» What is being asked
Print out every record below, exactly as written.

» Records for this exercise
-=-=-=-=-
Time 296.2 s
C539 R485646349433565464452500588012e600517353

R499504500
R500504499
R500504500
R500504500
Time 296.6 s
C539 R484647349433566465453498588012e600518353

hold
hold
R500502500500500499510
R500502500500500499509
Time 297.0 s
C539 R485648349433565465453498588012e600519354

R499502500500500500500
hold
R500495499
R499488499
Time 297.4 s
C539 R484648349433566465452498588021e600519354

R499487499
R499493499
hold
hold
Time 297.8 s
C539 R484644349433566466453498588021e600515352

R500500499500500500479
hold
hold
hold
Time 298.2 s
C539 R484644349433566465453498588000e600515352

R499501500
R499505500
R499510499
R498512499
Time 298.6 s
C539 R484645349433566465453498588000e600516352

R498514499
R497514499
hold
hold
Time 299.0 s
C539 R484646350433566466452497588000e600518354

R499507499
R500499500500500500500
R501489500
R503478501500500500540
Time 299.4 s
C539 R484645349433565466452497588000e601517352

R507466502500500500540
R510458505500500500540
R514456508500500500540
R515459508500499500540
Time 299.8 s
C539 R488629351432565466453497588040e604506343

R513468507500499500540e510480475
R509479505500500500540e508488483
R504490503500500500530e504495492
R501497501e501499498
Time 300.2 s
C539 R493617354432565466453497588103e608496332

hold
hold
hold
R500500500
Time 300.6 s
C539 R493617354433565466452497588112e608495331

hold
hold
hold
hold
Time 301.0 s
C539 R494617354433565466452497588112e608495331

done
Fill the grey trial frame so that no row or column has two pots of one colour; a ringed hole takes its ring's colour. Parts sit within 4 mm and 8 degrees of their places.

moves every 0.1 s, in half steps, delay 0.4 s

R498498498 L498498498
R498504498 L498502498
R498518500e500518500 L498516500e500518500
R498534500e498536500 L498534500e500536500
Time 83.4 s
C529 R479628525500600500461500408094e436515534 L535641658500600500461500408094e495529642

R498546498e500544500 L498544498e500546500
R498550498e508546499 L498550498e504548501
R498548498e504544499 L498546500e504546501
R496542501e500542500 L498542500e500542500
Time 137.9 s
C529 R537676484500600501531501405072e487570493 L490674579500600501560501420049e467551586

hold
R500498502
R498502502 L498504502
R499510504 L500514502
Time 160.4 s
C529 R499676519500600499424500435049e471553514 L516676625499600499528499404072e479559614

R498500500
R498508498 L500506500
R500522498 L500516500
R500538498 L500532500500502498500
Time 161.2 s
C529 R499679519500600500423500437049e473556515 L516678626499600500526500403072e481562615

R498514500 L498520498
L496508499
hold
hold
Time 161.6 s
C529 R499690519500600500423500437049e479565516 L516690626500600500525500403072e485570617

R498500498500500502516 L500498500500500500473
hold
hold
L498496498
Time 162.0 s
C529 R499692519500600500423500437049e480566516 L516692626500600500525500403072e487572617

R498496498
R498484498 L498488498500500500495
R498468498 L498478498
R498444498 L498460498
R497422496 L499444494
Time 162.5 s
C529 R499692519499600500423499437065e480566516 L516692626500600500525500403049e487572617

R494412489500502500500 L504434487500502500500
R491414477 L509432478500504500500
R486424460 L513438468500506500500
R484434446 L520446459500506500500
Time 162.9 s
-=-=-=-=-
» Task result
Time 296.2 s
C539 R485646349433565464452500588012e600517353

R499504500
R500504499
R500504500
R500504500
Time 296.6 s
C539 R484647349433566465453498588012e600518353

hold
hold
R500502500500500499510
R500502500500500499509
Time 297.0 s
C539 R485648349433565465453498588012e600519354

R499502500500500500500
hold
R500495499
R499488499
Time 297.4 s
C539 R484648349433566465452498588021e600519354

R499487499
R499493499
hold
hold
Time 297.8 s
C539 R484644349433566466453498588021e600515352

R500500499500500500479
hold
hold
hold
Time 298.2 s
C539 R484644349433566465453498588000e600515352

R499501500
R499505500
R499510499
R498512499
Time 298.6 s
C539 R484645349433566465453498588000e600516352

R498514499
R497514499
hold
hold
Time 299.0 s
C539 R484646350433566466452497588000e600518354

R499507499
R500499500500500500500
R501489500
R503478501500500500540
Time 299.4 s
C539 R484645349433565466452497588000e601517352

R507466502500500500540
R510458505500500500540
R514456508500500500540
R515459508500499500540
Time 299.8 s
C539 R488629351432565466453497588040e604506343

R513468507500499500540e510480475
R509479505500500500540e508488483
R504490503500500500530e504495492
R501497501e501499498
Time 300.2 s
C539 R493617354432565466453497588103e608496332

hold
hold
hold
R500500500
Time 300.6 s
C539 R493617354433565466452497588112e608495331

hold
hold
hold
hold
Time 301.0 s
C539 R494617354433565466452497588112e608495331

done
Fill the grey trial frame so that no row or column has two pots of one colour; a ringed hole takes its ring's colour. Parts sit within 4 mm and 8 degrees of their places.

moves every 0.1 s, in half steps, delay 0.4 s

R498498498 L498498498
R498504498 L498502498
R498518500e500518500 L498516500e500518500
R498534500e498536500 L498534500e500536500
Time 83.4 s
C529 R479628525500600500461500408094e436515534 L535641658500600500461500408094e495529642

R498546498e500544500 L498544498e500546500
R498550498e508546499 L498550498e504548501
R498548498e504544499 L498546500e504546501
R496542501e500542500 L498542500e500542500
Time 137.9 s
C529 R537676484500600501531501405072e487570493 L490674579500600501560501420049e467551586

hold
R500498502
R498502502 L498504502
R499510504 L500514502
Time 160.4 s
C529 R499676519500600499424500435049e471553514 L516676625499600499528499404072e479559614

R498500500
R498508498 L500506500
R500522498 L500516500
R500538498 L500532500500502498500
Time 161.2 s
C529 R499679519500600500423500437049e473556515 L516678626499600500526500403072e481562615

R498514500 L498520498
L496508499
hold
hold
Time 161.6 s
C529 R499690519500600500423500437049e479565516 L516690626500600500525500403072e485570617

R498500498500500502516 L500498500500500500473
hold
hold
L498496498
Time 162.0 s
C529 R499692519500600500423500437049e480566516 L516692626500600500525500403072e487572617

R498496498
R498484498 L498488498500500500495
R498468498 L498478498
R498444498 L498460498
R497422496 L499444494
Time 162.5 s
C529 R499692519499600500423499437065e480566516 L516692626500600500525500403049e487572617

R494412489500502500500 L504434487500502500500
R491414477 L509432478500504500500
R486424460 L513438468500506500500
R484434446 L520446459500506500500
Time 162.9 s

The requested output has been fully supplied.